Kaiso:KBS and Kaiso:MeECad base-specific interactions. (A) Summary of major groove interactions. Recognition of MeECad is mediated by major groove interactions with only the four 5mC:G base pairs; additional minor groove hydrogen bonds extend the binding site to A27. The contact surface for KBS is larger because of the bending of the DNA around the core recognition sequence. The dashed box highlights the core contact site in the two DNA sequences. Residues are colored red, green, blue, and purple to denote their location in ZF1, ZF2, ZF3, and the C-terminal extension, respectively. Residues in the C-terminal extension (purple) make minor groove contacts. Black arrows denote hydrophobic interactions, pink arrows indicated classical hydrogen bonds, and dashed blue arrows indicate water-mediated hydrogen bonds. A complete summary of all DNA base and backbone contacts is shown in Fig.

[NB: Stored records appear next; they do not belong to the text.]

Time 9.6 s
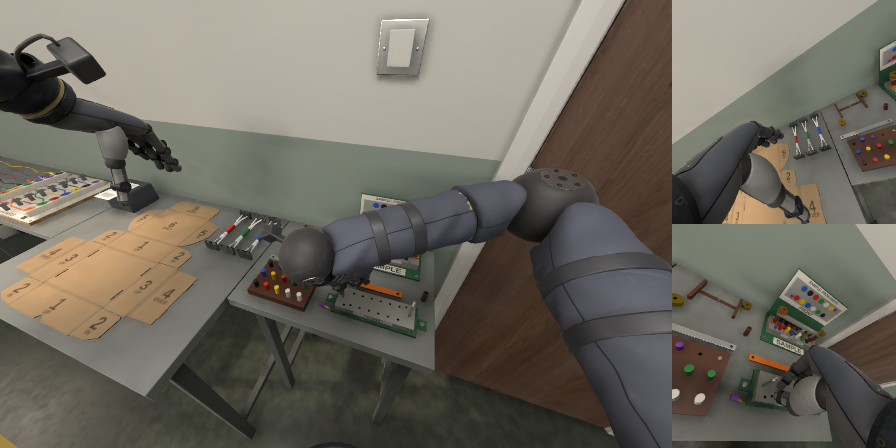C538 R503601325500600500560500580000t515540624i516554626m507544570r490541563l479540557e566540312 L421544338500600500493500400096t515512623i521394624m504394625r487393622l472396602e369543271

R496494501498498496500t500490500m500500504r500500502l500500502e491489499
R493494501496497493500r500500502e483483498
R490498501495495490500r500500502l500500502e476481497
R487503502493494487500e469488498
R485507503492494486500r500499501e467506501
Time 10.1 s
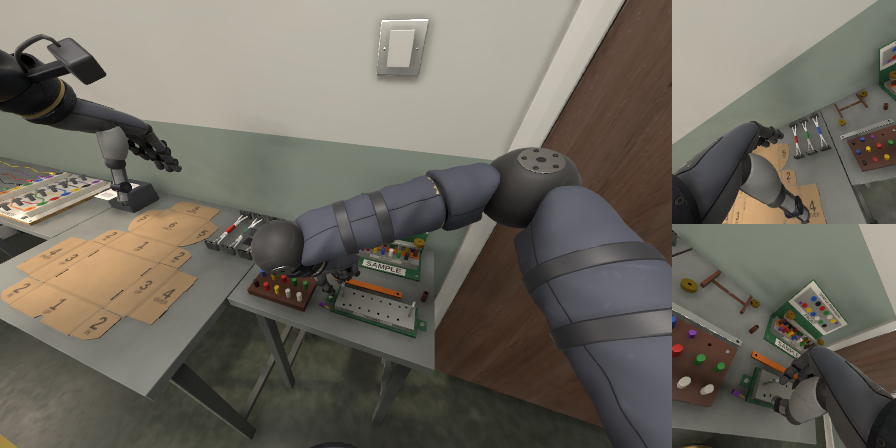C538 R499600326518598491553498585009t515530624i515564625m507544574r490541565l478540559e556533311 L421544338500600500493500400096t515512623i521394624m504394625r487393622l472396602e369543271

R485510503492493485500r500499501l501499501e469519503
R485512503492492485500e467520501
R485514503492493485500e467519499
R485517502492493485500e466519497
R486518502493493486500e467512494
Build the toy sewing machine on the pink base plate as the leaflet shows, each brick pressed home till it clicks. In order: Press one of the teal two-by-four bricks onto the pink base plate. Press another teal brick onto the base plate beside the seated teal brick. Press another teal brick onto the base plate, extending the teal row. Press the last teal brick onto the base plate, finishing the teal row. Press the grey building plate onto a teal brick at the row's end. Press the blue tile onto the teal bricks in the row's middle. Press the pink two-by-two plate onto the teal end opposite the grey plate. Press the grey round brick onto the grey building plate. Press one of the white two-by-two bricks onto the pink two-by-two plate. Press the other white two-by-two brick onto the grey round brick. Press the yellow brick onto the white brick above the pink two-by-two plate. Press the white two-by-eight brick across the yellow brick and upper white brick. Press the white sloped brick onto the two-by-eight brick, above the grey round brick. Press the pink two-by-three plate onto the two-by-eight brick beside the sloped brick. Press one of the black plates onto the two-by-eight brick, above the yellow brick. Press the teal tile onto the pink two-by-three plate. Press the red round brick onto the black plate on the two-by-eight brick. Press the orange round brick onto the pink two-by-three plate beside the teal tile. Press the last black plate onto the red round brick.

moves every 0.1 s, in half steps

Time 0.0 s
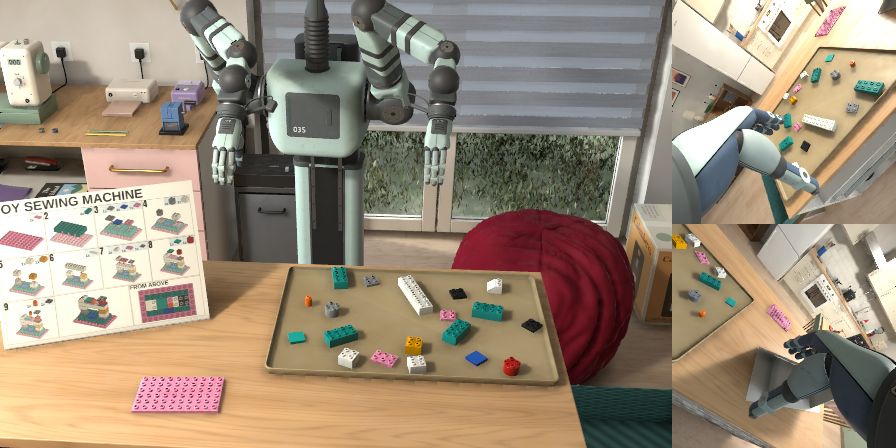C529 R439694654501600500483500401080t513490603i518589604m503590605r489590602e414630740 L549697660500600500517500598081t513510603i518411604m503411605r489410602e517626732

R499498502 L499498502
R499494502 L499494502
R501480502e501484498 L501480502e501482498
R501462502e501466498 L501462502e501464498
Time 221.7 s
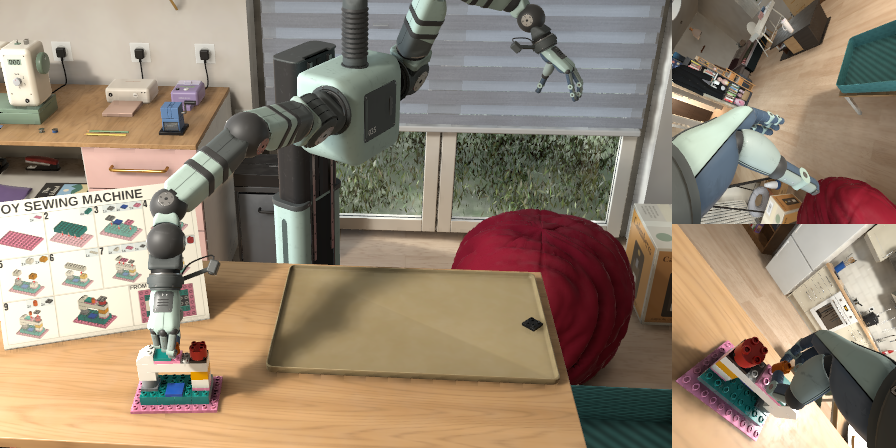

S2 and Table S3. (B) Cys-505 and Thr-507 form a hydrophobic pocket that accommodates the methyl groups (orange spheres) of 5mC10 and 5mC28. The 5-methylcytosines are highlighted in orange. (C) Base-specific interactions of Thr-507 in the KBS complex. The red lines show water-mediated hydrogen bonds to the N4-amino of C11. The water is shown as a cyan sphere. (D) Hydrogen-bonding interactions involving Glu-535 in the core mCpG- (gray) and KBS- (orange) binding sites. (E) Hydrogen-bonding interactions involving Arg-511 in the core mCpG- (gray) and KBS- (orange) binding sites. The Kaiso color scheme is as in Fig. 1C. This figure was prepared using PyMol.